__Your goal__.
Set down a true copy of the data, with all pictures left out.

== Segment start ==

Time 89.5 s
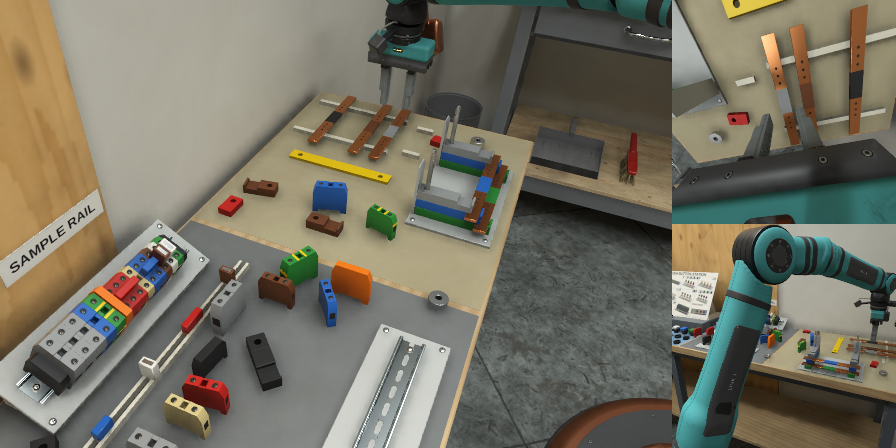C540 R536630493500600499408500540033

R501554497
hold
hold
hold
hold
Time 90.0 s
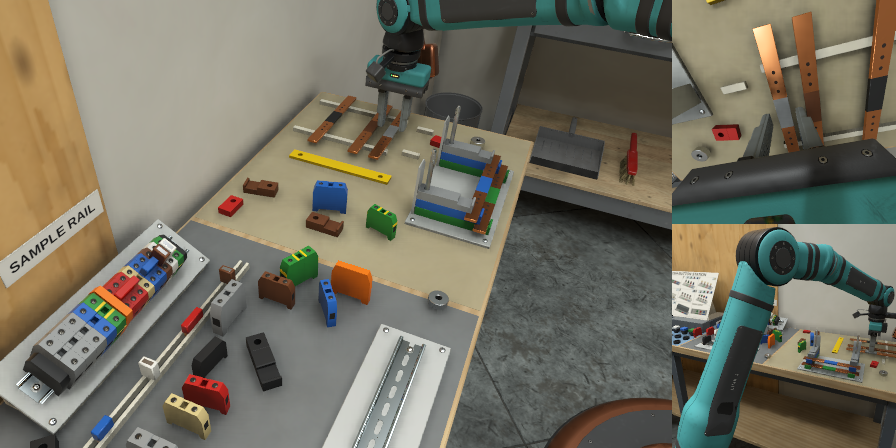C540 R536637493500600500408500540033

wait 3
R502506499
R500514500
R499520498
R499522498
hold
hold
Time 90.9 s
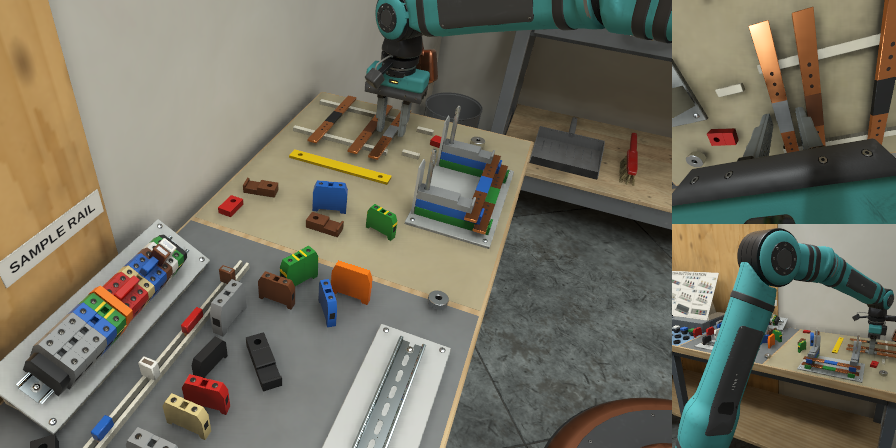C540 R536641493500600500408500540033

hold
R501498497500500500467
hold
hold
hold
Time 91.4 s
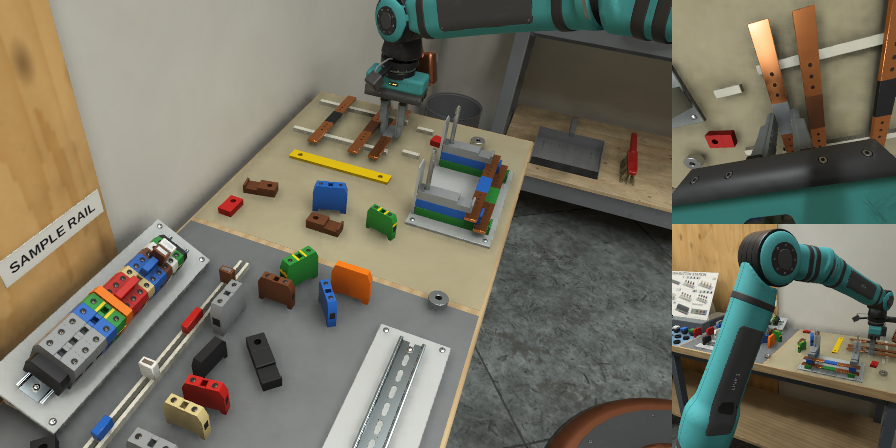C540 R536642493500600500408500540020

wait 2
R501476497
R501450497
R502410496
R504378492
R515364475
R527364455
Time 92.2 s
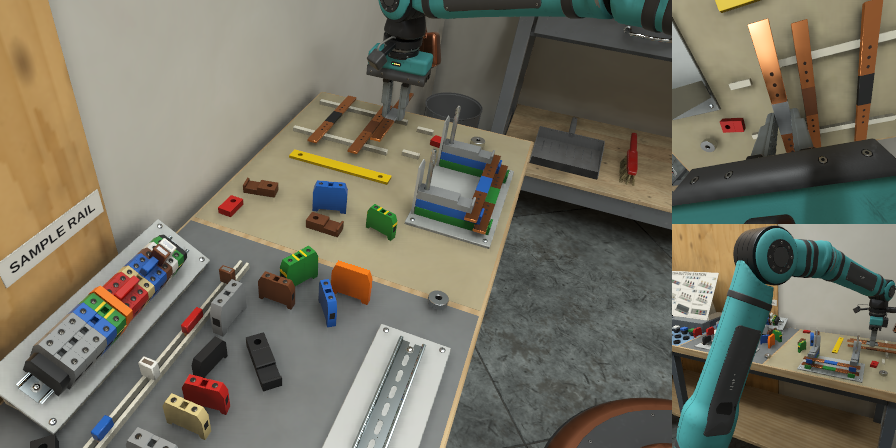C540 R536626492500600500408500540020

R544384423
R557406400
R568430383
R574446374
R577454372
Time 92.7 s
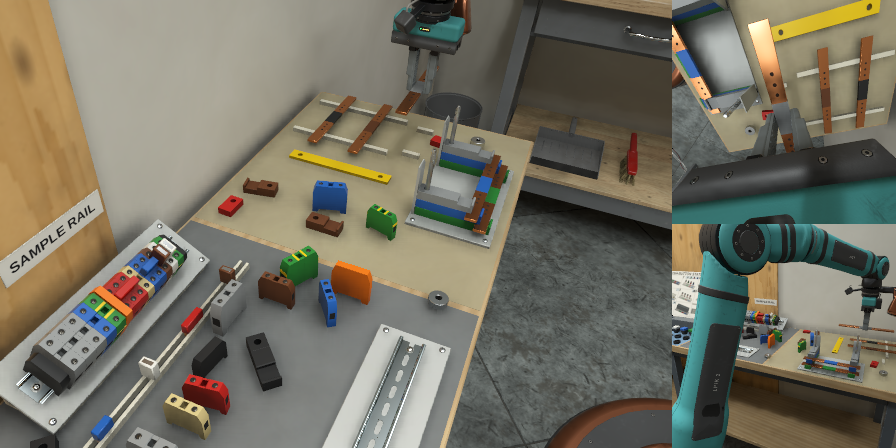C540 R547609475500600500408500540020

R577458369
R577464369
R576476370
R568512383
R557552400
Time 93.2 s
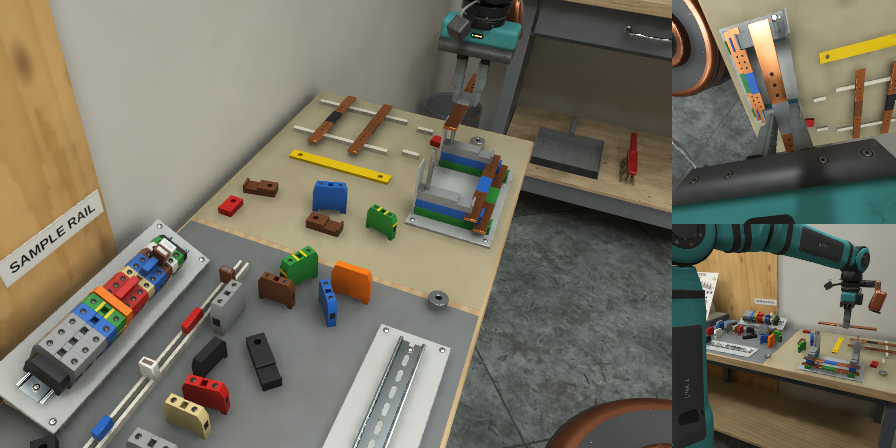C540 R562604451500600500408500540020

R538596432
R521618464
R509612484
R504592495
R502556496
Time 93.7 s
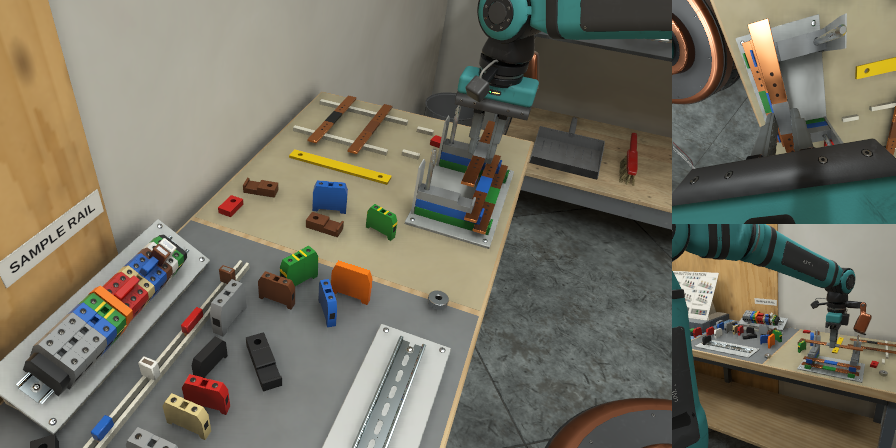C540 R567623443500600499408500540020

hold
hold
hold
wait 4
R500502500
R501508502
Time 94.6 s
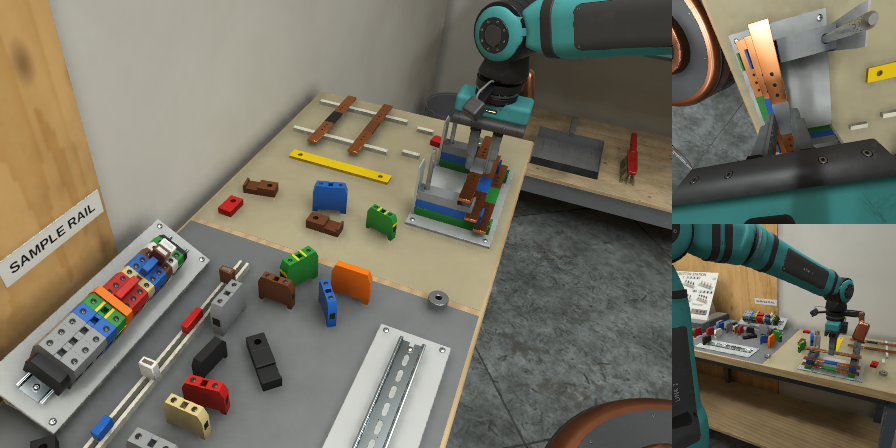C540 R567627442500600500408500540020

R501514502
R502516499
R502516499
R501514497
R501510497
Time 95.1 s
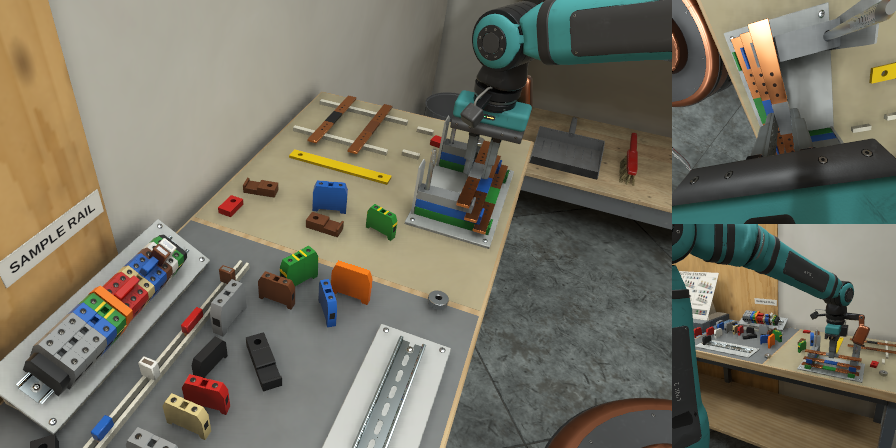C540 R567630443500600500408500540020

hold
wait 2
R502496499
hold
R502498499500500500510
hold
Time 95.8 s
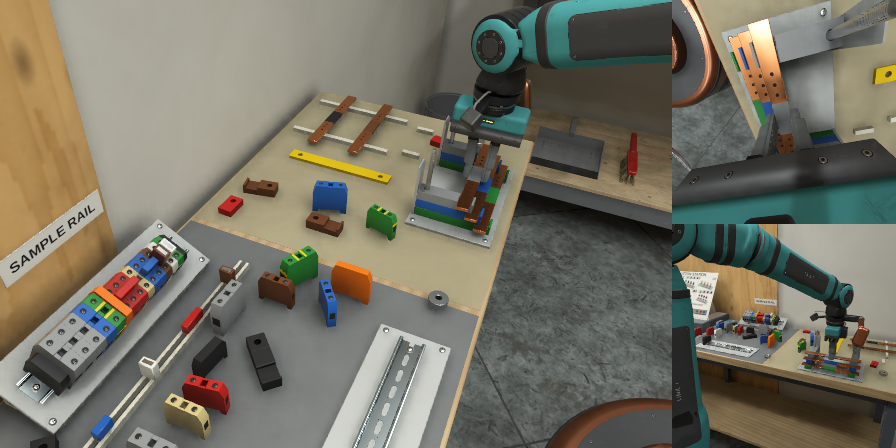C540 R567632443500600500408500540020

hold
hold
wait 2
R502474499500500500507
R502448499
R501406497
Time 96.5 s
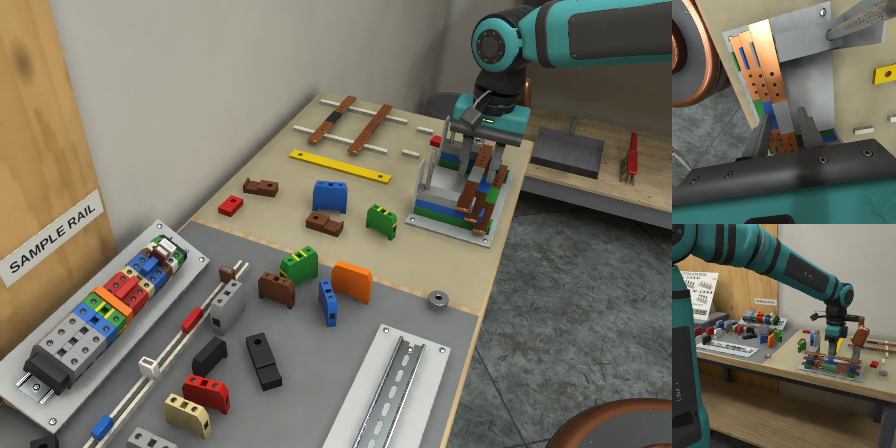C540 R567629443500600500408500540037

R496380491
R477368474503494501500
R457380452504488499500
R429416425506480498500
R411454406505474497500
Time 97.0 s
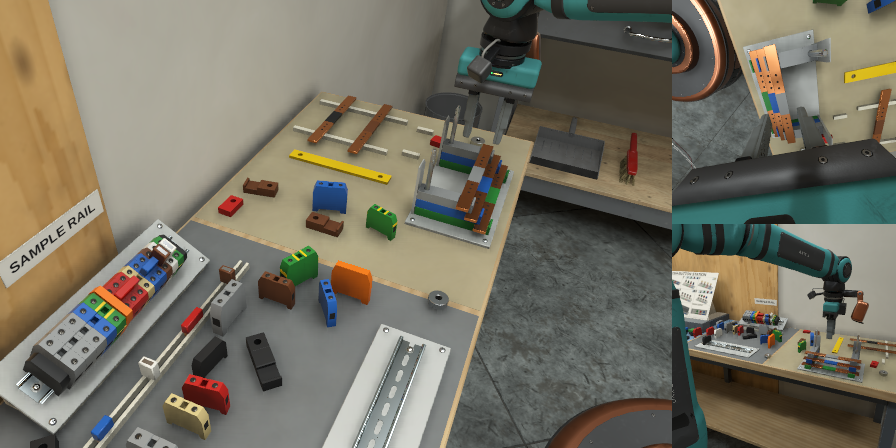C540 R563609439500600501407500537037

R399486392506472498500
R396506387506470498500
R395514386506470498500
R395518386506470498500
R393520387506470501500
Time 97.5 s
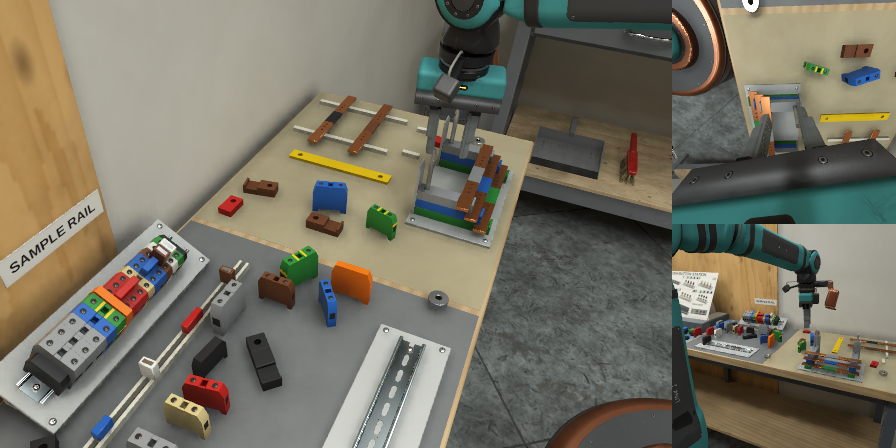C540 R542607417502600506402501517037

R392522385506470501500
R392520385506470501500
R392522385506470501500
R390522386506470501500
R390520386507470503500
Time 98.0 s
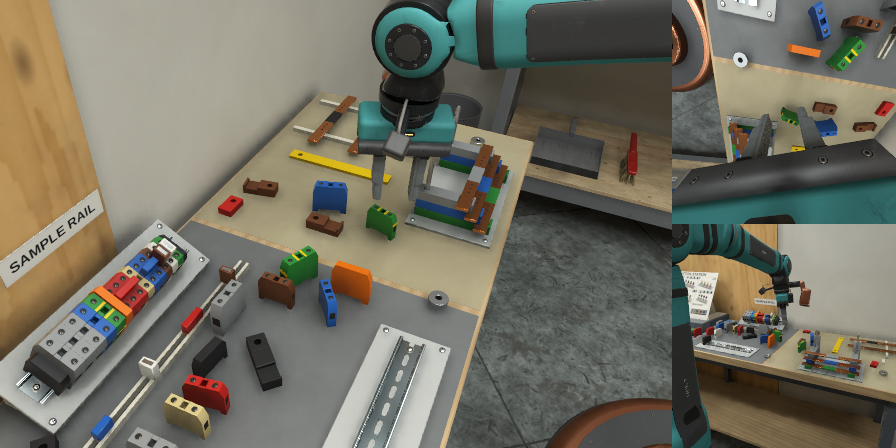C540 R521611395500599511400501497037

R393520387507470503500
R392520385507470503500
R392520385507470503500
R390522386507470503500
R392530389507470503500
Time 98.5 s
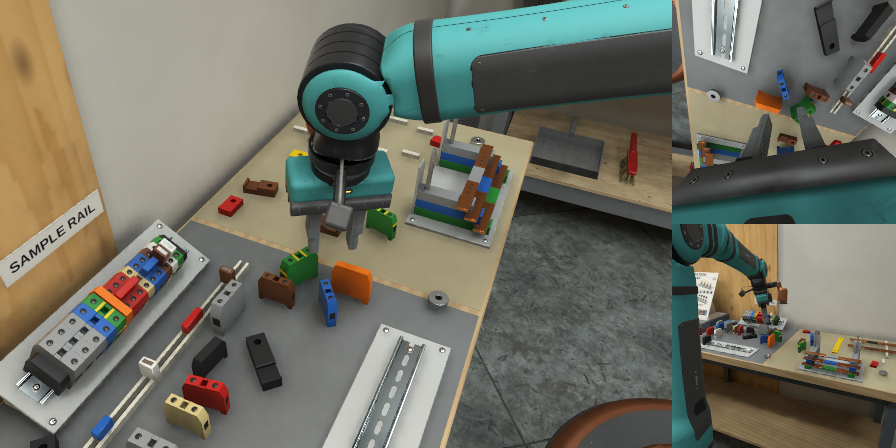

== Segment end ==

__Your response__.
Time 89.5 s
C540 R536630493500600499408500540033

R501554497
hold
hold
hold
hold
Time 90.0 s
C540 R536637493500600500408500540033

wait 3
R502506499
R500514500
R499520498
R499522498
hold
hold
Time 90.9 s
C540 R536641493500600500408500540033

hold
R501498497500500500467
hold
hold
hold
Time 91.4 s
C540 R536642493500600500408500540020

wait 2
R501476497
R501450497
R502410496
R504378492
R515364475
R527364455
Time 92.2 s
C540 R536626492500600500408500540020

R544384423
R557406400
R568430383
R574446374
R577454372
Time 92.7 s
C540 R547609475500600500408500540020

R577458369
R577464369
R576476370
R568512383
R557552400
Time 93.2 s
C540 R562604451500600500408500540020

R538596432
R521618464
R509612484
R504592495
R502556496
Time 93.7 s
C540 R567623443500600499408500540020

hold
hold
hold
wait 4
R500502500
R501508502
Time 94.6 s
C540 R567627442500600500408500540020

R501514502
R502516499
R502516499
R501514497
R501510497
Time 95.1 s
C540 R567630443500600500408500540020

hold
wait 2
R502496499
hold
R502498499500500500510
hold
Time 95.8 s
C540 R567632443500600500408500540020

hold
hold
wait 2
R502474499500500500507
R502448499
R501406497
Time 96.5 s
C540 R567629443500600500408500540037

R496380491
R477368474503494501500
R457380452504488499500
R429416425506480498500
R411454406505474497500
Time 97.0 s
C540 R563609439500600501407500537037

R399486392506472498500
R396506387506470498500
R395514386506470498500
R395518386506470498500
R393520387506470501500
Time 97.5 s
C540 R542607417502600506402501517037

R392522385506470501500
R392520385506470501500
R392522385506470501500
R390522386506470501500
R390520386507470503500
Time 98.0 s
C540 R521611395500599511400501497037

R393520387507470503500
R392520385507470503500
R392520385507470503500
R390522386507470503500
R392530389507470503500
Time 98.5 s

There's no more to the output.